As palavras ao acaso, os recortes de jornal num chapéu
(como a imprensa se tornou dada, não é verdade, e sem chapéu),
e o mundo então estourando dia a dia em lama da Flandes ou
dos Lagos Masúrios. Mas tu, em Zurique, na montanha mágica
que havia entre os montes sem magia mais que a das vaquinhas
(que todas são suiças), transformaste em loucura calculada
a tua nostalgia de romântico reclinado “onde bebem os lobos”,
e o teu sangue de “homem aproximativo”, como todos os homens
que se prezam de ser DADA, com chapéu, a única coisa sensata
de um mundo em petição de miséria. Depois
foi o surrealismo com o papa Breton, o sacristão Péret, o politiquelho Aragon,]
Éluard-anjo-do-lar, Artud-a-fúria, o mártil Crevel, o bigodes
pré-franquistas Salvador Dali. E tu – poeta dadaísta, ali em francês
enquanto os outros estavam cavando a sepultura das Academias para]
a fundação da grande Academia parisiense da poesie Frrrrrrrrçaise,]
nouveau langage pour les prochains siècles: ó Racine: ó
pipoca saponácea de ceboso antraz. E haveria depois
o existencialismo (oh não de Malraux, não de Jean-Paul Sartre, mas]
do bela letra pied noir si digne Albert Camus). E depois o
nouveau roman nouveau roman tão bem escrito oh nouveau roman.]
Morreste há ano e meio, ou coisa assim. Ridiculamete,
como diz a notícia no melado tom do necrologio hipotético,
“quando o pai Natal enche de brinquedos as meias das crianças”.
Só te faltava esta para seres completo. Adieu, Tzara,
e que os antipirinas comovidos movidos vidos mu
te soltem sobre a tumba (Père Lachaise?) a gota militar
de um épico anúncio de jornal, como este:
“O armário de várias utilidades para o lar, solucionando
as medidas de espaço e de ambiente – 36 variações
à escolha” (CLIPPER dixit). Só 36? O Kamasutra!
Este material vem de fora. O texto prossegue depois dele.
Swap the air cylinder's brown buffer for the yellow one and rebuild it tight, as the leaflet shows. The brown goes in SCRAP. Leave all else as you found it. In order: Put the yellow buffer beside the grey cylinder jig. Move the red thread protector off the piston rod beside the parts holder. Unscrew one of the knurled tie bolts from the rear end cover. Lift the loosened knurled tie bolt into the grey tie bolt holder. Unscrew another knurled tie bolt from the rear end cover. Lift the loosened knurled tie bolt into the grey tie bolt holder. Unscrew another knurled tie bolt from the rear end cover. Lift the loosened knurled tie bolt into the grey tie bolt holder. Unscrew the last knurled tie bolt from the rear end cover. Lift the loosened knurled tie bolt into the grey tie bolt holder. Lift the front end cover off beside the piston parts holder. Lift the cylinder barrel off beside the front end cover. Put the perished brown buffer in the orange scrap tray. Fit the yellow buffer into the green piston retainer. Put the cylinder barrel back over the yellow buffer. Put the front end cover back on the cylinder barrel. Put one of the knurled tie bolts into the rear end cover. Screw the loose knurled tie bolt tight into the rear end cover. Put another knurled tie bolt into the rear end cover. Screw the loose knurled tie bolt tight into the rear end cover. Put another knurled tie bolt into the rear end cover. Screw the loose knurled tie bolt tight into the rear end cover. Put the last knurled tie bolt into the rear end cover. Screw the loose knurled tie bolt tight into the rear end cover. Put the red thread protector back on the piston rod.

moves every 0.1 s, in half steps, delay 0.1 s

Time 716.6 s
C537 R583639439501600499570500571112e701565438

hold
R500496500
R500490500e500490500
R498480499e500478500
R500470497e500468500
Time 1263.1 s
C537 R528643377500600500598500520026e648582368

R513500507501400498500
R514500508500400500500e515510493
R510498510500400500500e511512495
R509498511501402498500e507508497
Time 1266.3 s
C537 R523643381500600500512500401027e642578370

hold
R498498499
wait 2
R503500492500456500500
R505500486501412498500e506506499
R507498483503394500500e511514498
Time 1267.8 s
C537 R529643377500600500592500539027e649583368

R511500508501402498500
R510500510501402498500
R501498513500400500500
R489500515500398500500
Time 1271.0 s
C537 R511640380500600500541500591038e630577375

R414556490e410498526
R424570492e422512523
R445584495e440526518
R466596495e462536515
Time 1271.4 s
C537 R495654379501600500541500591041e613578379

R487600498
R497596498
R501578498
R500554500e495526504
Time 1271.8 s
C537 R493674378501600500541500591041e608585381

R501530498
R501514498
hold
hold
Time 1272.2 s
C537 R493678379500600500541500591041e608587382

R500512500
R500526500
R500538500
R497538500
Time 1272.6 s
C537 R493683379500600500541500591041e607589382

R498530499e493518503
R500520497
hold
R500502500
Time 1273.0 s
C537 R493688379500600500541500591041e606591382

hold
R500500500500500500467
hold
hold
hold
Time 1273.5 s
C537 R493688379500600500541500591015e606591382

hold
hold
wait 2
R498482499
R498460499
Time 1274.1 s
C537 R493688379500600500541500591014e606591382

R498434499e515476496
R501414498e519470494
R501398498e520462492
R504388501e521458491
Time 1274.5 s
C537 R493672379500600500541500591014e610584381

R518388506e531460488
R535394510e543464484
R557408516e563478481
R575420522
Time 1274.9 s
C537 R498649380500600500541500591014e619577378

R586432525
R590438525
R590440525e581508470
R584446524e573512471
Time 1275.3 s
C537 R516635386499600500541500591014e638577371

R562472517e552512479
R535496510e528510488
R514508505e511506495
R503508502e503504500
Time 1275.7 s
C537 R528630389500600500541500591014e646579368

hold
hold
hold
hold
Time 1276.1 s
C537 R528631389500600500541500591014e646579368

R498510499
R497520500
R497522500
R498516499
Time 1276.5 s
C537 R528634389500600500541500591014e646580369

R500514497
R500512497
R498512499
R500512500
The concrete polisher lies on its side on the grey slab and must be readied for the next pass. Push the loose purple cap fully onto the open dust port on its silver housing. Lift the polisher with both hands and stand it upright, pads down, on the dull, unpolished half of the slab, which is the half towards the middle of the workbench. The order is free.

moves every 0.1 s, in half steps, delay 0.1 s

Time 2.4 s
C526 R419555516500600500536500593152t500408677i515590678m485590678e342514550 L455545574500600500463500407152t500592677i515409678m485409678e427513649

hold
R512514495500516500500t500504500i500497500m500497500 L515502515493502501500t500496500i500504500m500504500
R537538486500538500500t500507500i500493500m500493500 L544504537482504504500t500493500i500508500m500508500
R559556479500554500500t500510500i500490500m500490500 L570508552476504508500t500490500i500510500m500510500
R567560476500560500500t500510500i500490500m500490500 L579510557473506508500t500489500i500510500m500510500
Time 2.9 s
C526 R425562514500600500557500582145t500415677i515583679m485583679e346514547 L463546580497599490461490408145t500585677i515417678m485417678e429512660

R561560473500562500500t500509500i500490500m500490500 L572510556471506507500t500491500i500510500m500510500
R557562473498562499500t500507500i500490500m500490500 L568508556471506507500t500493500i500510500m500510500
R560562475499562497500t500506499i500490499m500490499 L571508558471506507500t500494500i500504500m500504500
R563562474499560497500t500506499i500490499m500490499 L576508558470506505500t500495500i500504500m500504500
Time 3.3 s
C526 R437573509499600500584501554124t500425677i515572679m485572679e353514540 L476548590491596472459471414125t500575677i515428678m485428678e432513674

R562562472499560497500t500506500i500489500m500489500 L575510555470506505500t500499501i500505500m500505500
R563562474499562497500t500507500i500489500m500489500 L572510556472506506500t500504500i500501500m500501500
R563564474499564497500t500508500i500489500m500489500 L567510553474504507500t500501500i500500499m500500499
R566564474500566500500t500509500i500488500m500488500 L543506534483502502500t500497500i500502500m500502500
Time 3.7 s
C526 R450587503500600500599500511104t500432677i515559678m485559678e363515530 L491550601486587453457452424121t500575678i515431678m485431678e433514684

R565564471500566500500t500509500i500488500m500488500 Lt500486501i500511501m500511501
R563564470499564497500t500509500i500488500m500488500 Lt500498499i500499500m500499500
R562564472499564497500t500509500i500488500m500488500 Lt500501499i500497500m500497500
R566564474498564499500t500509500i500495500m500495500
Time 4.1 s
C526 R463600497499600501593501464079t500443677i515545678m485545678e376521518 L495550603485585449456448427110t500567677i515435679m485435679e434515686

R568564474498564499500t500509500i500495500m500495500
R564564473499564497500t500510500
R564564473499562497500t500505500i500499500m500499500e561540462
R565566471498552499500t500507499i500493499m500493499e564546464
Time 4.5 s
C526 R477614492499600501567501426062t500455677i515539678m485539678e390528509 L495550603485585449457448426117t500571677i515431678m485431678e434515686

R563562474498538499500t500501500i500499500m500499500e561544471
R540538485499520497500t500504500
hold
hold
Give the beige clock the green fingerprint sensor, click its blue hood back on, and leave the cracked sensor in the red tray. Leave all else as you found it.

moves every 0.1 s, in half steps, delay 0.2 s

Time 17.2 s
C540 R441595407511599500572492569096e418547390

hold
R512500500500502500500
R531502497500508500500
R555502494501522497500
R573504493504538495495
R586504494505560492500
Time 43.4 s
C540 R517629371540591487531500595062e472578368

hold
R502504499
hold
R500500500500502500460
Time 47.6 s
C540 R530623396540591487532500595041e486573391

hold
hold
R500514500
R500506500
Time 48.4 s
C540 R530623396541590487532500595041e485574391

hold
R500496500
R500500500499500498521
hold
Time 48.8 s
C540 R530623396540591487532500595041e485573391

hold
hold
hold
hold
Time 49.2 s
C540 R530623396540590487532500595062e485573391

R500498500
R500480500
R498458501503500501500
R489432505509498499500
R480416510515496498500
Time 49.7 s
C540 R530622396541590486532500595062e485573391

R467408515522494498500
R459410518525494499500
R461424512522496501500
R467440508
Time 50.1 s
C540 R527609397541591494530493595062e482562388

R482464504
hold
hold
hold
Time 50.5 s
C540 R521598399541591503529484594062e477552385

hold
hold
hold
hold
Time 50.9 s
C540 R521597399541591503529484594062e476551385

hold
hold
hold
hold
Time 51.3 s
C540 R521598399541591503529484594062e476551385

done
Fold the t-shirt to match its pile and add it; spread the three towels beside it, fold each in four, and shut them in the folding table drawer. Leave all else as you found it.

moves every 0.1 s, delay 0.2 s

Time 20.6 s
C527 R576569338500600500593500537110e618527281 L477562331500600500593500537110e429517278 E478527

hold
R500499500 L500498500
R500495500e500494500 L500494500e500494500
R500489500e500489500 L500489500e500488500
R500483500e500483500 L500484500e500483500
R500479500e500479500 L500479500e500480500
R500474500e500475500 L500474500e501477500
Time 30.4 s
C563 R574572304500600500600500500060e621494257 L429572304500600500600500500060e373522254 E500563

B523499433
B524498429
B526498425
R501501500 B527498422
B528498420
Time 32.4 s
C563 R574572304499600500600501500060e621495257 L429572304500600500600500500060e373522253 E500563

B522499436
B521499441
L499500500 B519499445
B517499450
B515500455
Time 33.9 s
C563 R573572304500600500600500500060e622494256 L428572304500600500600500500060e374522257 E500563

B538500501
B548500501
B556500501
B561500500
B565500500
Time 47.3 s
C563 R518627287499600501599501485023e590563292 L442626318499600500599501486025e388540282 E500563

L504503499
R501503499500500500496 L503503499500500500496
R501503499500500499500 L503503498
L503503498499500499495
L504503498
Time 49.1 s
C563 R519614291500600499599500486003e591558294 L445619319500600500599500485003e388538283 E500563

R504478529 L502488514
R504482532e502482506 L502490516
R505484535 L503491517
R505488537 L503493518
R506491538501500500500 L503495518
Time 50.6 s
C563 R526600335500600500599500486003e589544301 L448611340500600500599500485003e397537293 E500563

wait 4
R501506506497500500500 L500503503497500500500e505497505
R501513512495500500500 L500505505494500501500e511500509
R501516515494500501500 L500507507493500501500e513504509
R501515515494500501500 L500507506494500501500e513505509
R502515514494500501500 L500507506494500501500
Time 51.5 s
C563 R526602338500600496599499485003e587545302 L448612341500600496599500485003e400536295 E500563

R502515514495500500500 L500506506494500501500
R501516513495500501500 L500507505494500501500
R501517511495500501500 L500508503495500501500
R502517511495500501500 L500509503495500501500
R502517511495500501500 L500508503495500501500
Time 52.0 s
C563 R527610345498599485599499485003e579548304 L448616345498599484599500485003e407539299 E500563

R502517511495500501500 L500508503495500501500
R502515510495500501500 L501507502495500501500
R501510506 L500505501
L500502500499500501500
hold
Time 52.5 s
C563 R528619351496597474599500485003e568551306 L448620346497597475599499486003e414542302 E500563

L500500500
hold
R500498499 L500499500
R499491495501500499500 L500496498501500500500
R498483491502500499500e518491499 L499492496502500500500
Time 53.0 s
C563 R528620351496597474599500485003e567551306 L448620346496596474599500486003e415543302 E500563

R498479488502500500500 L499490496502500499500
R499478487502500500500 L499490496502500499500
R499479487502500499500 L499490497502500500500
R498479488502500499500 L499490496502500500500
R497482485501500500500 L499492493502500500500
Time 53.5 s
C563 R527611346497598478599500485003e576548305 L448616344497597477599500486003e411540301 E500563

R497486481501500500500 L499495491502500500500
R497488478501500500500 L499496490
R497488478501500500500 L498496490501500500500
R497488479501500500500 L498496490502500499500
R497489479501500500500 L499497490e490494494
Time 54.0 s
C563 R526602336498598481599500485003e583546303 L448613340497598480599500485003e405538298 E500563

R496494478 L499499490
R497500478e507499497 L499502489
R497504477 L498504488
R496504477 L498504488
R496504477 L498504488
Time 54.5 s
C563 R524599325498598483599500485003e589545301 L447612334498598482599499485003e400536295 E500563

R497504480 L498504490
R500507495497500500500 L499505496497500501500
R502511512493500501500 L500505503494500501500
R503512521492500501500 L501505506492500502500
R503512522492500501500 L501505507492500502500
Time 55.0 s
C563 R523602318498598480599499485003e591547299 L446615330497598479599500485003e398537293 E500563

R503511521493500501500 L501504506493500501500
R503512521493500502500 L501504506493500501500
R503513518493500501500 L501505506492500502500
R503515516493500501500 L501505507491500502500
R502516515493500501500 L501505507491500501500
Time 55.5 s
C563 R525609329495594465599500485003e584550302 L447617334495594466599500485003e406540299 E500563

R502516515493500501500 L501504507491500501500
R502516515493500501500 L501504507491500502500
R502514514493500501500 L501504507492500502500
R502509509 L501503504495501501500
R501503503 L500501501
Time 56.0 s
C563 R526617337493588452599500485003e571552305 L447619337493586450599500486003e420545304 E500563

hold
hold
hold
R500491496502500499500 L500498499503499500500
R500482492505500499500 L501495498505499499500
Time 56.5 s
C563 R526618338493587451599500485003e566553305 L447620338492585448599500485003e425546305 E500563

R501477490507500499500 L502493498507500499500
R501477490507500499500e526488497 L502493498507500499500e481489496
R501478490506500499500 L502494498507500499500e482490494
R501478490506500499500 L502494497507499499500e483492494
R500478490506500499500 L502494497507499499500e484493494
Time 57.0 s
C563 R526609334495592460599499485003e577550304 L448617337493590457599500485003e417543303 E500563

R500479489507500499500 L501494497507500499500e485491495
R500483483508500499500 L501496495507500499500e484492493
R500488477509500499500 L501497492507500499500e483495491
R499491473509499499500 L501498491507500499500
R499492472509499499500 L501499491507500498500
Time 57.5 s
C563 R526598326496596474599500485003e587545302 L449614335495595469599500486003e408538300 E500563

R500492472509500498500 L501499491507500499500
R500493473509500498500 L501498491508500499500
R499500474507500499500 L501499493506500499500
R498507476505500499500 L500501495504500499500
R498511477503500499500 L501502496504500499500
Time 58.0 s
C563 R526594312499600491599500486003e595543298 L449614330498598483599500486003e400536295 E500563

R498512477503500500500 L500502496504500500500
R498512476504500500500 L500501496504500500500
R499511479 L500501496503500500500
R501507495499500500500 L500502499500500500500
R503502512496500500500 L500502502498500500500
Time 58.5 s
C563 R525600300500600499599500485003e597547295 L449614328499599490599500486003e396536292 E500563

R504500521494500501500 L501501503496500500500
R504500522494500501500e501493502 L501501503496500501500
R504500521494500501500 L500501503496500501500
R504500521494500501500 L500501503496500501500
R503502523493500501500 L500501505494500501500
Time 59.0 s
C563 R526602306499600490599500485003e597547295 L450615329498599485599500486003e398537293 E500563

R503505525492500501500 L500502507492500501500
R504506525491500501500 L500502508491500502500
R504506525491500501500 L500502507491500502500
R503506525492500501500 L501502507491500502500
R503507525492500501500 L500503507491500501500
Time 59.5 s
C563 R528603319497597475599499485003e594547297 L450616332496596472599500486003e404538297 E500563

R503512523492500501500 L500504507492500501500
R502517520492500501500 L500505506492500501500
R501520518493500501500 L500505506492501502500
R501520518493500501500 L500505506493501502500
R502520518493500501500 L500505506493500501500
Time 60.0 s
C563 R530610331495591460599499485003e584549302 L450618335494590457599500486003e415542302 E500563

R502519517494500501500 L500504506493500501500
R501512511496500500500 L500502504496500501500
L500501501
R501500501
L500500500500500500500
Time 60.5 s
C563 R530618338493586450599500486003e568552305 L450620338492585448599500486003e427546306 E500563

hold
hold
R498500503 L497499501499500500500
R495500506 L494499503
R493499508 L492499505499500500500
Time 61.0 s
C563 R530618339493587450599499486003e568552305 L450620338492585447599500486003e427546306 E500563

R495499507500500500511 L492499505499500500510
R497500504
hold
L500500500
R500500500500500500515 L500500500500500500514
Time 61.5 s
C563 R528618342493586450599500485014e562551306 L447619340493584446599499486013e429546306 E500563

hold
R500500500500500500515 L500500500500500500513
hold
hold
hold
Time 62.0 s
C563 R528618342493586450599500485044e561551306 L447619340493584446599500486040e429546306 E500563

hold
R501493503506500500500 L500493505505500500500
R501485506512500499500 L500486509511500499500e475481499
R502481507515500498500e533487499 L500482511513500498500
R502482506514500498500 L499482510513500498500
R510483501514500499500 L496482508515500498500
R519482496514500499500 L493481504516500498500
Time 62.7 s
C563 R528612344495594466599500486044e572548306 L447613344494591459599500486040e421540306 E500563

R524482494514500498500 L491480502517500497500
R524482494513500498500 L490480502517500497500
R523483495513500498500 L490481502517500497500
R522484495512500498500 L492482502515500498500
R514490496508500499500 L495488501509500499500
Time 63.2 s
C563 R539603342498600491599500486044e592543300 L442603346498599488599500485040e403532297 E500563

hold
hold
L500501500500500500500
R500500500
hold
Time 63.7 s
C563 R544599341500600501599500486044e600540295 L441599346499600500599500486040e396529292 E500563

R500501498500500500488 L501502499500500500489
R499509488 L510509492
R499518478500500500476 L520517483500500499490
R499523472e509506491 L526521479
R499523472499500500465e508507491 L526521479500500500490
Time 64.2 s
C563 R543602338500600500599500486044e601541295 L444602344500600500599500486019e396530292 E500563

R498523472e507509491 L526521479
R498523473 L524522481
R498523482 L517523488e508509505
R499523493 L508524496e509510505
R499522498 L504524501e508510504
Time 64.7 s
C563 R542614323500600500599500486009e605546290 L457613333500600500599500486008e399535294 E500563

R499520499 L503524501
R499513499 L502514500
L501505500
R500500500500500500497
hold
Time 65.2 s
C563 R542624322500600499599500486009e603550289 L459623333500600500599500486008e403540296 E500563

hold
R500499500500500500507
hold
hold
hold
Adieu, Tzara.

1965


Jorge de Sena.

[In “Poesia III” – “Brasil” – selecção de poemas resultante da leitura de Julho de 2007 em Cuba. (19). Este poema contém uma referência a Albert Camus que corresponde ao posicionamento político e intelectual que seria de esperar do autor e que muito me conforta. Além do mais mereceu do autor a seguinte nota: “Uma alusão neste poema necessita de esclarecimento. Um dos escândalos de São Paulo foi, e tem sido, o facto de croatas exilados mandarem dizer missa de Requiem por alma de Pavelich, o chefe dos “ustaquis” que dominaram ferozmente a Crácia, quando esta parte da Jugoslávia foi “reino” separado, na ocupação italo-germânica durante a Segunda Guerra Mundial. Um dos erros do Brasil, como de muita América latina, foi o ter aceitado a entrada de numerosos grupos nazi-fascistas europeus, como exilados políticos quando não eram senão criminosos de guerra. Outra alusão também pede esclarecimento: Clipper é uma gigantesca cadeia americana de grandes lojas, e um dos grandes armazéns de São Paulo, e o anúncio é transcrito ipsis verbis.]

01/11/2007

PORQUE ESCREVO (I)


Escrever para quê?
É como o pó que piso
Areia fina mármore liso
Escrever para quê?
É como supor que existo
E para alguém sobrevivo
Escrever para quê?
Minto. É como acreditar
Que a eternidade existe

25/7/2007

[“Vinte Poemas de Cuba” (12). Escritos a lápis nas páginas do livro “Poesia III”, de Jorge de Sena, nos dias de uma visita a Cuba.]